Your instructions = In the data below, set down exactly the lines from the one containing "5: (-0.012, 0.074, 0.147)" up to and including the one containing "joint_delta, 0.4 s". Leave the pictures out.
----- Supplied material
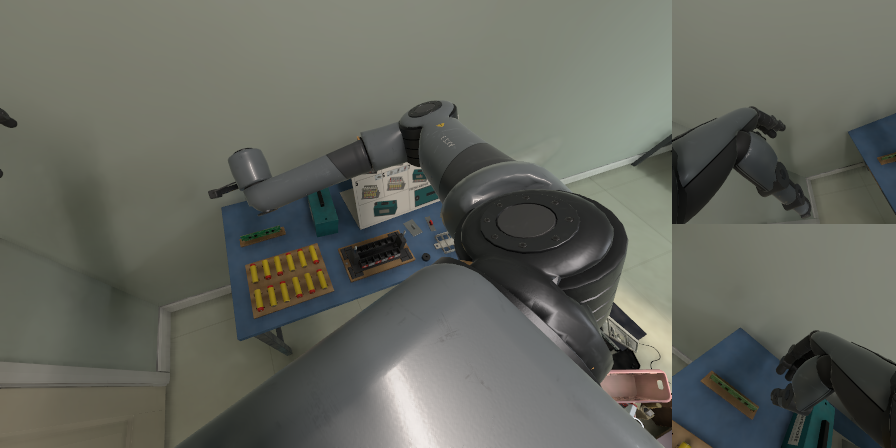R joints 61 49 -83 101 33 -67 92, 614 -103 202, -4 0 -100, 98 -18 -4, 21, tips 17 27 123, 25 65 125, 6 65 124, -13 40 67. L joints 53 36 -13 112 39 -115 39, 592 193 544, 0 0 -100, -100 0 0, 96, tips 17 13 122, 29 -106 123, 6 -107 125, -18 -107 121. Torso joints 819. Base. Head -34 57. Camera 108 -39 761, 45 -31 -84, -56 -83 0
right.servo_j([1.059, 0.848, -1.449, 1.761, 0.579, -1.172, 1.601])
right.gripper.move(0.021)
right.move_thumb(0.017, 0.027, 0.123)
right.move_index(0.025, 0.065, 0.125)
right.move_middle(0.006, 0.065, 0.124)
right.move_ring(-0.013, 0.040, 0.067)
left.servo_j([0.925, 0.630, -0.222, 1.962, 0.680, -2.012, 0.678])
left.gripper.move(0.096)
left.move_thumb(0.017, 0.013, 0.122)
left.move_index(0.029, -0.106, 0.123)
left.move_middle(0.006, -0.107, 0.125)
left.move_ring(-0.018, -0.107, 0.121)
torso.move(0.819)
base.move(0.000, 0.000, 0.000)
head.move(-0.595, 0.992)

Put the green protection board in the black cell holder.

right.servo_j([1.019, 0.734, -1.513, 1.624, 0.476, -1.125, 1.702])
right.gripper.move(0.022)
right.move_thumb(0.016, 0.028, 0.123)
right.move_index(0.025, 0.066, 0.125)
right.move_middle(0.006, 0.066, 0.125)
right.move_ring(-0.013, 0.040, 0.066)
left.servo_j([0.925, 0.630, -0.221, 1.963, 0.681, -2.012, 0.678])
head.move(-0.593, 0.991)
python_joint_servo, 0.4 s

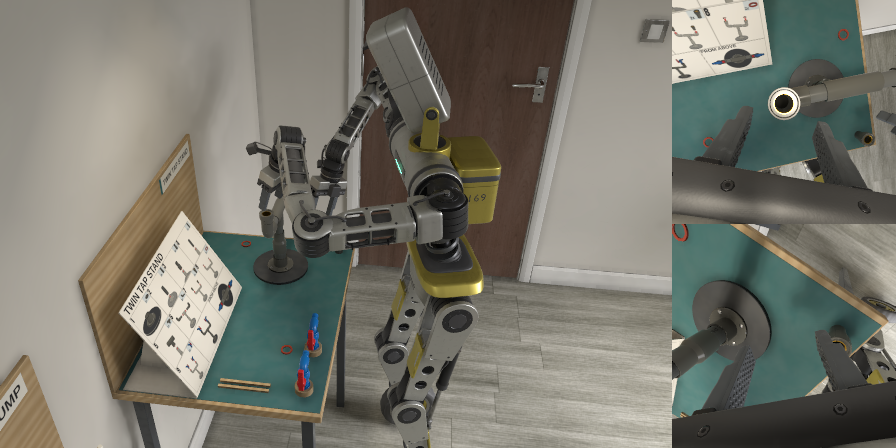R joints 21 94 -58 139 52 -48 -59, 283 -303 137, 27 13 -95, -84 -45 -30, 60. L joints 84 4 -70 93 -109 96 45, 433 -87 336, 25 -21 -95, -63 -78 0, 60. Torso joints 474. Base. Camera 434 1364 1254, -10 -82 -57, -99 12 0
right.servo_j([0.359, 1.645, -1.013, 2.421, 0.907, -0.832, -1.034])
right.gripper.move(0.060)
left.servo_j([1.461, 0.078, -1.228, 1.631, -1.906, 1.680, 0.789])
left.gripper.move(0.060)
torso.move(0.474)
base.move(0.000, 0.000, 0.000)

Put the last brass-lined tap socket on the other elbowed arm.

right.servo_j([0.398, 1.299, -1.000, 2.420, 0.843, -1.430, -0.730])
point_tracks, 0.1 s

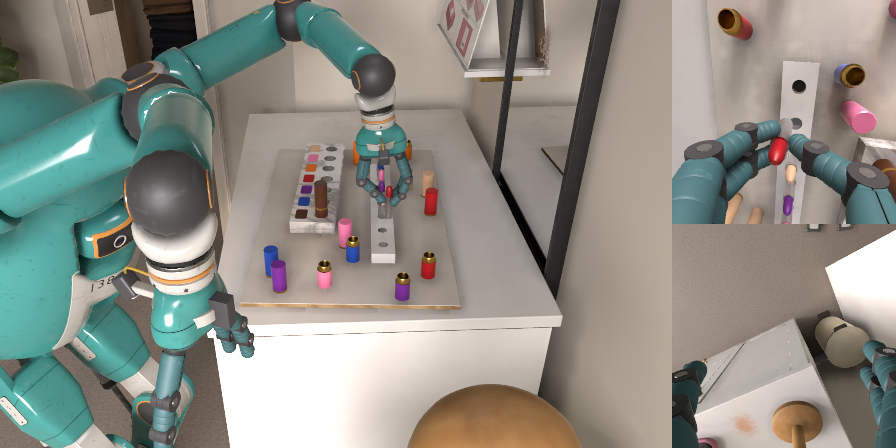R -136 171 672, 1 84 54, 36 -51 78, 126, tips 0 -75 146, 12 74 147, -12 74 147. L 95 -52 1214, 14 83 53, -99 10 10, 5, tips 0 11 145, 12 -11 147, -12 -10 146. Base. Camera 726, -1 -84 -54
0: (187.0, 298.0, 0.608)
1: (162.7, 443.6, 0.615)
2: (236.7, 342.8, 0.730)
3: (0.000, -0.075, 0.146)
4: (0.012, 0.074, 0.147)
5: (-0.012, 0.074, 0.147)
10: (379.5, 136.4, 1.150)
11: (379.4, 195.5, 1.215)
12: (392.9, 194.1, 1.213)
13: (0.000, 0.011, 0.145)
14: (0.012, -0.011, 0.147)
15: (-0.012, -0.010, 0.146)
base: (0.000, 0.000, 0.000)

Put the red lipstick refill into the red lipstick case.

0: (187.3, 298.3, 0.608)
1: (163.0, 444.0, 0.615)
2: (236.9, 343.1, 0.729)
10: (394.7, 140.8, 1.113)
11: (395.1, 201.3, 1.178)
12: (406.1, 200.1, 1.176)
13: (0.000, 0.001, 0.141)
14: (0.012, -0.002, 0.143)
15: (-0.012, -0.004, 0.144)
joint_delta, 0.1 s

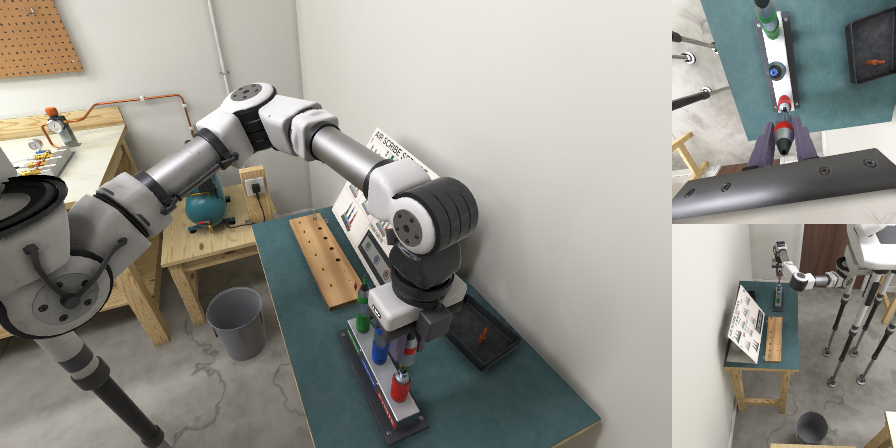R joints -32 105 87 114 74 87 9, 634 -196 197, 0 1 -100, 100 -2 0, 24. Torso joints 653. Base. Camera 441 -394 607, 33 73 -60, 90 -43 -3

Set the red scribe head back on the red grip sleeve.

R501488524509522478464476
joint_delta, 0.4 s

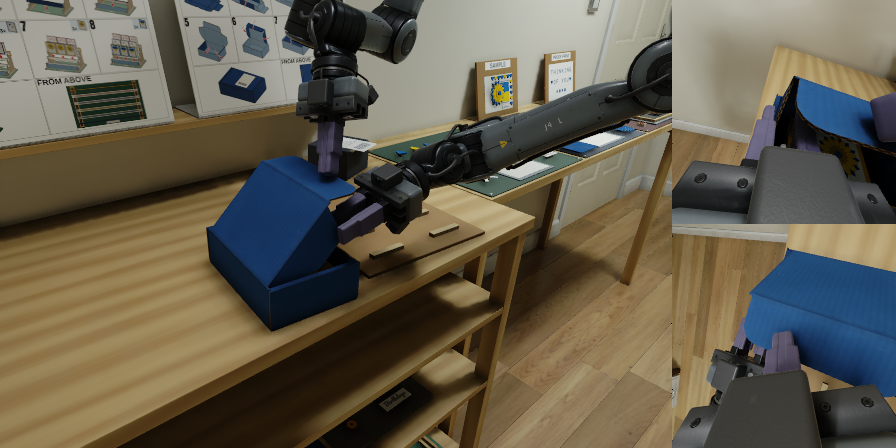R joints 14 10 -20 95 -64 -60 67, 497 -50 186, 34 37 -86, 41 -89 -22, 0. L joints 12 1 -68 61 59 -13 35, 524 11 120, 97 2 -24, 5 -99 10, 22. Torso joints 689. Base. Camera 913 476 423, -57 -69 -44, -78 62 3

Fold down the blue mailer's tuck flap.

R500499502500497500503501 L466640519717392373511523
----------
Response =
5: (-0.012, 0.074, 0.147)
10: (379.5, 136.4, 1.150)
11: (379.4, 195.5, 1.215)
12: (392.9, 194.1, 1.213)
13: (0.000, 0.011, 0.145)
14: (0.012, -0.011, 0.147)
15: (-0.012, -0.010, 0.146)
base: (0.000, 0.000, 0.000)

Put the red lipstick refill into the red lipstick case.

0: (187.3, 298.3, 0.608)
1: (163.0, 444.0, 0.615)
2: (236.9, 343.1, 0.729)
10: (394.7, 140.8, 1.113)
11: (395.1, 201.3, 1.178)
12: (406.1, 200.1, 1.176)
13: (0.000, 0.001, 0.141)
14: (0.012, -0.002, 0.143)
15: (-0.012, -0.004, 0.144)
joint_delta, 0.1 s

R joints -32 105 87 114 74 87 9, 634 -196 197, 0 1 -100, 100 -2 0, 24. Torso joints 653. Base. Camera 441 -394 607, 33 73 -60, 90 -43 -3

Set the red scribe head back on the red grip sleeve.

R501488524509522478464476
joint_delta, 0.4 s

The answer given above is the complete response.